Home > Uncategorized > Microfinance is mostly a scam

Microfinance is mostly a scam

October 13, 2015

I might be well behind others on this subject, but I’m trying to catch up. I just finished a book entitled Confessions of a Microfinance Heretic: how microfinance lost its way and betrayed the poor, written by Hugh Sinclair. Published in 2012, it reviews the previous decade or so of microfinance institutions and how there are essentially very few that haven’t become loan sharks for poor people.

The promise of microfinance was this: that poor people are budding entrepreneurs, who simply don’t have access to the capital required to make their dreams come true. Turns out that’s pretty rare in practice, and that 90% of the loans taken out are “consumption loans,” meaning they are used to buy something like a TV or a service, and then some part of the remaining 10% are loans taken out to repay other loans, and so the “investment loans” are down to small single digits.

There’s a success story given in the book of a female Mongolian “head processor,” who takes unused body parts and salvages them, and who borrows money to buy an electric grinder to improve efficiency so she can grind multiple brains per day, and then when that improves her business she buys a freezer so she can buy heads in bulk more cheaply and store them, which improves her business yet again.

It’s a nice story, but of course it means, even in this best case, that the people around her who had previously done what she now does have been pushed out of business. They need to find a new job.

And by the way, the example above happened in Mongolia, which has strict and enforced usury laws, which keeps the loans down to something like 30% annual interest. In other places there are weak laws and little or no enforcement, and the interest rates, if you include fees and tricks, are upwards of 140% (in Nigeria) or even 200% (in Mexico).

Let’s face it, that kind of extortionist interest rate doesn’t anyone. So we come to a basic question: how can that possibly happen under the guise of helping the poor?

The answer is that there’s an inherent conflict of interest between making profitable loans and helping the poor, and greed nearly always wins. Moreover, the feel-good message of helping the poor just seems too good to give up. It’s really sad but also entirely convincing.

The author, Hugh Sinclair, chronicles his efforts to whistle-blow on one particularly egregious microfinance firm in Nigeria, called LAPO, which still seems to exist. He was basically given the job of establishing a better IT system, which means he got to see all the data. I’ve often said, cynically, that companies don’t really want data consultants because those consultants get to see the most embarrassing stuff. Well, in this case the most cynical of readings is true, and Sinclair saw everything and was disgusted by the way LAPO treated its customers, doing stuff like making them put a 20% deposit but charging them on the whole loan, miscalculating their interest rates, using their deposits for further loans, and of course having them sign a form they didn’t understand. Their astronomical interest rates made it impossible for their customers to actually benefit at all.

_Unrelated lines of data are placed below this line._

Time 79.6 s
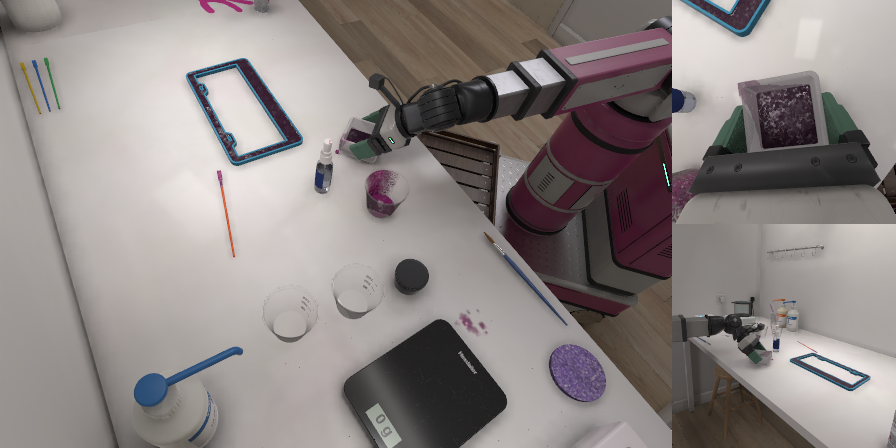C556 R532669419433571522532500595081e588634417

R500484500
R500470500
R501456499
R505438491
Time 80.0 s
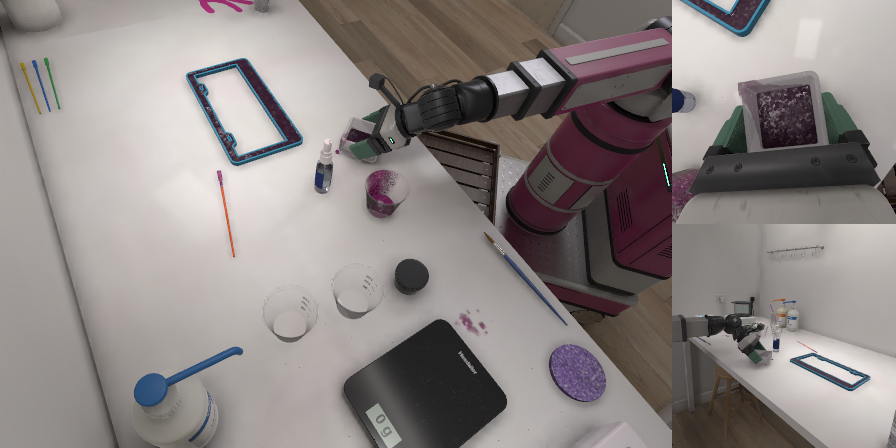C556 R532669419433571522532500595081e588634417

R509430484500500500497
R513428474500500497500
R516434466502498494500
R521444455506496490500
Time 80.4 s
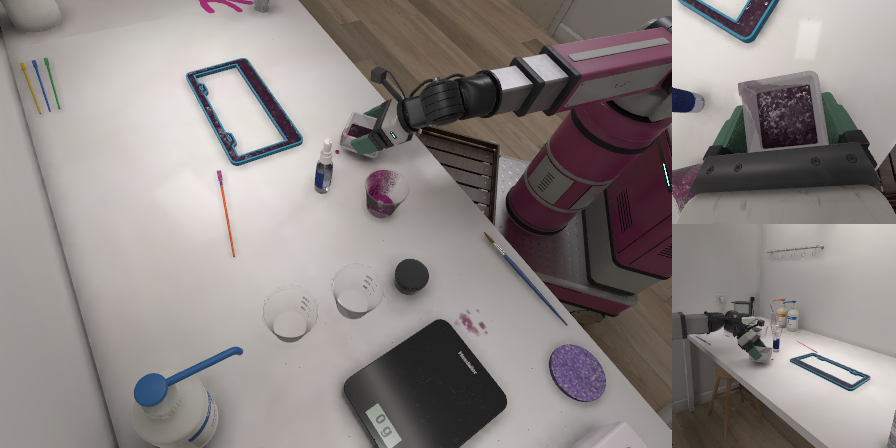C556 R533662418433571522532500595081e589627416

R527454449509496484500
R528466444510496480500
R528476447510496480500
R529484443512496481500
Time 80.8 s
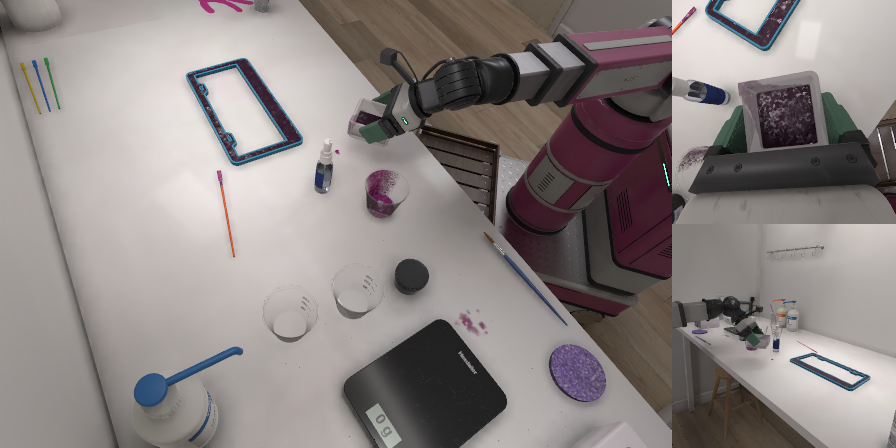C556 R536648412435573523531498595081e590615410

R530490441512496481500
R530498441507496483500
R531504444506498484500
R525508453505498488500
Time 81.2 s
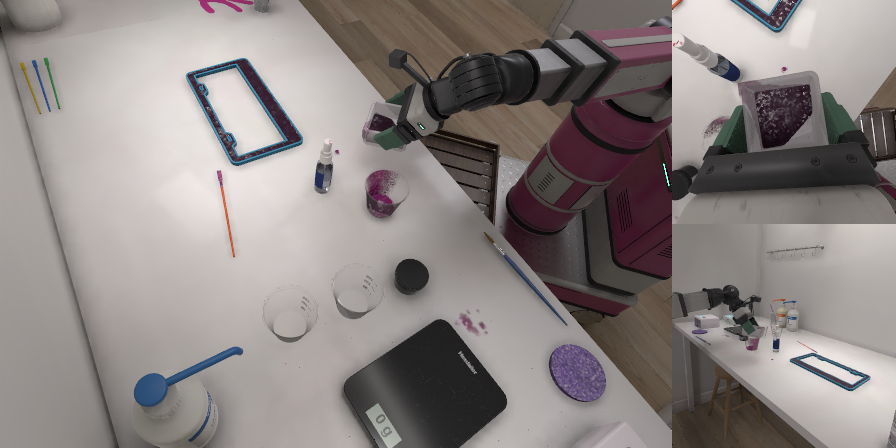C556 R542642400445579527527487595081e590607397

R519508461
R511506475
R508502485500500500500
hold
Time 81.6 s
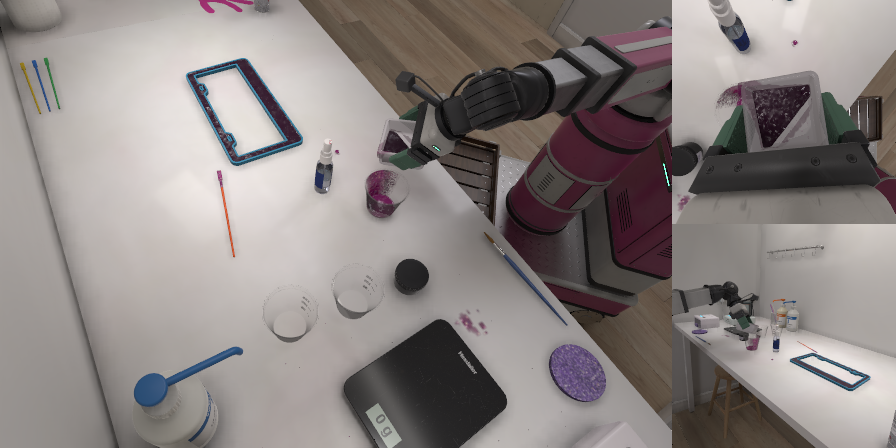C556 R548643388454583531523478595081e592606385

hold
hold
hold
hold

In fact some of the stuff he uncovered was actually illegal, but it didn’t stop the practices, and even when Sinclair went back to the so-called “microfinance funds” and told them about LAPO, it didn’t stop them from investing, even the one he worked for at the time. Microfinance funds collect money from investors and governments, and their job is due diligence, but they weren’t doing it, nor did they appreciate Sinclair’s attention to that fact, because their investors might get spooked and because the entire house of cards was at risk of falling.

Sinclair also makes a convincing case that regulations and tough regulators are absolutely necessary if we’re going to have widespread loans, and that due diligence is a difficult thing to do from afar but is absolutely required. Not surprisingly, the countries where the most micro-finance occurred are also ones that don’t have such strong regulatory infrastructure (although who does, really?).

The one part of the system that got a lot of credit was, interestingly, the independent credit rating companies, who knew their stuff and refused to be cowed, even through they got paid by their clients, the microfinance funds. That’s nice to hear and is certainly unusual.

At the end of the book Sinclair adds a convincing “Microfinance 101” section that explains how most of the entrepreneurial efforts that the poor are likely to engage in are nothing more than microfinance arms races that do little to help the local economies but do one thing for sure, namely impose a tax on business that is taken out of the local community entirely and distributed back to the rich world in the form of the investors.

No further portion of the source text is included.